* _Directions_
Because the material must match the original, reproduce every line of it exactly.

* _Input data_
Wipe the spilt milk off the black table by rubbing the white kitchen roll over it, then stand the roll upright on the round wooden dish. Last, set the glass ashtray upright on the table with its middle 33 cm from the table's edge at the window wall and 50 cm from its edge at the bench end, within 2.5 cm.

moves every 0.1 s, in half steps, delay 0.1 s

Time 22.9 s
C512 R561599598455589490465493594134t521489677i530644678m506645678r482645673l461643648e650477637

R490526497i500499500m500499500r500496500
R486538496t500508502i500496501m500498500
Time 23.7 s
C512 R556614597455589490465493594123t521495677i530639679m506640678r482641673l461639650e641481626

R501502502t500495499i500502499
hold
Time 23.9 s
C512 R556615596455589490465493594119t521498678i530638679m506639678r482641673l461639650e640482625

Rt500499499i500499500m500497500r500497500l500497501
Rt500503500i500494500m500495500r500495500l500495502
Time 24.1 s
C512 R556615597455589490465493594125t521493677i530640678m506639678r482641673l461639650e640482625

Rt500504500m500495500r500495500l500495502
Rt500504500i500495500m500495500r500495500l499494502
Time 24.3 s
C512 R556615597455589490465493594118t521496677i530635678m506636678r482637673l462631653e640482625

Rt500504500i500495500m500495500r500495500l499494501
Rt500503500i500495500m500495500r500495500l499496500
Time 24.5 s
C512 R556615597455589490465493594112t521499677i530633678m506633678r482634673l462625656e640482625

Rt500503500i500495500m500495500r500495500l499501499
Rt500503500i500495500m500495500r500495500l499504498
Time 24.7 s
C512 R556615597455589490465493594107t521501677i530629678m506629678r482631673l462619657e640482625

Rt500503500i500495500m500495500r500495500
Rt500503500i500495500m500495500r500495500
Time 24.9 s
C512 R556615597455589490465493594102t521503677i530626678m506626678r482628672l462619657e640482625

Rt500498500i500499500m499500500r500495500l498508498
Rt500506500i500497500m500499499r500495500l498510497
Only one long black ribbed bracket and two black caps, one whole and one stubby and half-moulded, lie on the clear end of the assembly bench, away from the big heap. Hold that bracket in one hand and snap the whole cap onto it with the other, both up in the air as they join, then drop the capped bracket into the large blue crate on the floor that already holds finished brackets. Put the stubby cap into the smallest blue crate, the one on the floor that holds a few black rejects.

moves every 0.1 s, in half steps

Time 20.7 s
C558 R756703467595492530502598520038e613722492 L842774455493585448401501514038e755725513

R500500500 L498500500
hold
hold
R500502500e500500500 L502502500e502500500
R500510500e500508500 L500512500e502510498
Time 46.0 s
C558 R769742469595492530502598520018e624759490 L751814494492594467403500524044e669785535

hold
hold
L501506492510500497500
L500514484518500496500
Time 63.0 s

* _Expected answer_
Wipe the spilt milk off the black table by rubbing the white kitchen roll over it, then stand the roll upright on the round wooden dish. Last, set the glass ashtray upright on the table with its middle 33 cm from the table's edge at the window wall and 50 cm from its edge at the bench end, within 2.5 cm.

moves every 0.1 s, in half steps, delay 0.1 s

Time 22.9 s
C512 R561599598455589490465493594134t521489677i530644678m506645678r482645673l461643648e650477637

R490526497i500499500m500499500r500496500
R486538496t500508502i500496501m500498500
Time 23.7 s
C512 R556614597455589490465493594123t521495677i530639679m506640678r482641673l461639650e641481626

R501502502t500495499i500502499
hold
Time 23.9 s
C512 R556615596455589490465493594119t521498678i530638679m506639678r482641673l461639650e640482625

Rt500499499i500499500m500497500r500497500l500497501
Rt500503500i500494500m500495500r500495500l500495502
Time 24.1 s
C512 R556615597455589490465493594125t521493677i530640678m506639678r482641673l461639650e640482625

Rt500504500m500495500r500495500l500495502
Rt500504500i500495500m500495500r500495500l499494502
Time 24.3 s
C512 R556615597455589490465493594118t521496677i530635678m506636678r482637673l462631653e640482625

Rt500504500i500495500m500495500r500495500l499494501
Rt500503500i500495500m500495500r500495500l499496500
Time 24.5 s
C512 R556615597455589490465493594112t521499677i530633678m506633678r482634673l462625656e640482625

Rt500503500i500495500m500495500r500495500l499501499
Rt500503500i500495500m500495500r500495500l499504498
Time 24.7 s
C512 R556615597455589490465493594107t521501677i530629678m506629678r482631673l462619657e640482625

Rt500503500i500495500m500495500r500495500
Rt500503500i500495500m500495500r500495500
Time 24.9 s
C512 R556615597455589490465493594102t521503677i530626678m506626678r482628672l462619657e640482625

Rt500498500i500499500m499500500r500495500l498508498
Rt500506500i500497500m500499499r500495500l498510497
Only one long black ribbed bracket and two black caps, one whole and one stubby and half-moulded, lie on the clear end of the assembly bench, away from the big heap. Hold that bracket in one hand and snap the whole cap onto it with the other, both up in the air as they join, then drop the capped bracket into the large blue crate on the floor that already holds finished brackets. Put the stubby cap into the smallest blue crate, the one on the floor that holds a few black rejects.

moves every 0.1 s, in half steps

Time 20.7 s
C558 R756703467595492530502598520038e613722492 L842774455493585448401501514038e755725513

R500500500 L498500500
hold
hold
R500502500e500500500 L502502500e502500500
R500510500e500508500 L500512500e502510498
Time 46.0 s
C558 R769742469595492530502598520018e624759490 L751814494492594467403500524044e669785535

hold
hold
L501506492510500497500
L500514484518500496500
Time 63.0 s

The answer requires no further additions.